Listen people-you do not find yourself a caregiver. You can either rest and yes be out of work and money and have stuff not done or you can push yourself to the breaking point. Trust me you have one. I pushed myself to the breaking point. Ended up taking extra strength Excederin all day and Lortab all night along with Valium so that I could keep working and functioning. One day my mind/body just broke (and I consider myself a badass) hallucinated while driving, crashed car into a wall, took more Lortab and Excederin because oh **** now I am going to really hurt. Ended up in hospital with liver/kidney failure having all my family members coming in to say "goodbye" to me. I did die, had a near death experience and by the grace of god am alive today with nearly fully healed liver/kidneys. My family has had no choice but to help me. It is not like I expect them to nurse me or do anything really other than give me a place to rest and some food. So I tell you that the condition you have is serious. You may have problems for life. I have not returned to anywhere near functioning as before. I have been in pain everyday since 2006. The Neuropsychologists are saying "you know we aren't going to be able to return you to your past life but we can help so that maybe you can be independent again." You have two choices.
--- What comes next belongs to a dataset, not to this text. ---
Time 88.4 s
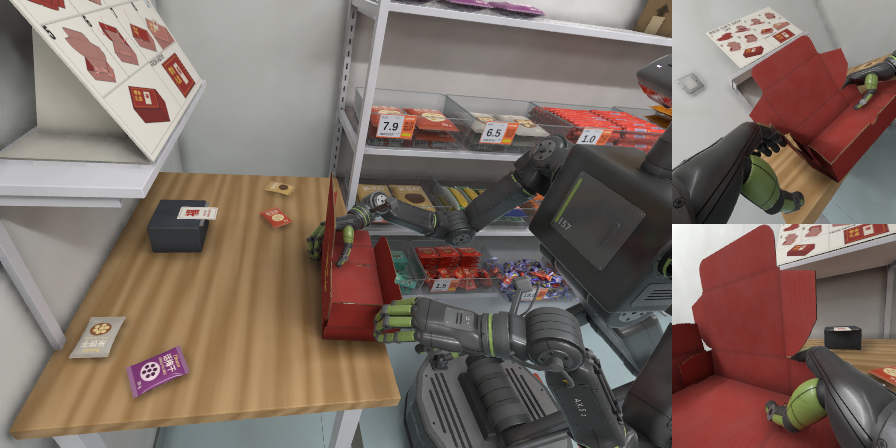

Rest or something similar to the above experience will occur to you and I cannot guarantee you will come out of it alive. I was too arrogant to rest. Had a high power executive job, high roller, drove sports car, was very smart.
I am sorry for the brutal truth people but here it is. I don't want that to happen to any of you. Please hear what I am telling you.
Brain

[Concussion]

My income was the source of income at home; until April 2012.

My injury was June 2010. I pushed til I couldn't anymore with work, with meds, struggled on auto- pilot, FMLA, etc. and finally lost the battle to the evolution of the symptoms in my nutshell and sig.

My wife has tried to understand, and tried to be there for this, and worked thru some of it. However, my father-in-law is also in the house, and has his own problems - including thinking the world revolves around him, since he is her father, and this used to be his home - we took over years ago when his wife had breast Cancer and passed away over 15 years ago......and his problems center around mini-strokes and debilitating arthritis which he fails to acknowledge and will one day cause an accident from which others will suffer and he also.

She is at her limits, and at times when we have our problems will state - "you know there are two of us in this relationship" - to which my retort , cruel but succinct is " yep, and this one is brain broke" ......if I even give a response other then walking away, crying......

If I don't cry, my rage wins and I will break things, rage filled with no recourse because I was not able to "fix" our world.........

I understand what you are saying, I feel it.......I feel you.



And, of course, there is no Caregiver support from SSA, Medicaid, or any Insurer for our own family members.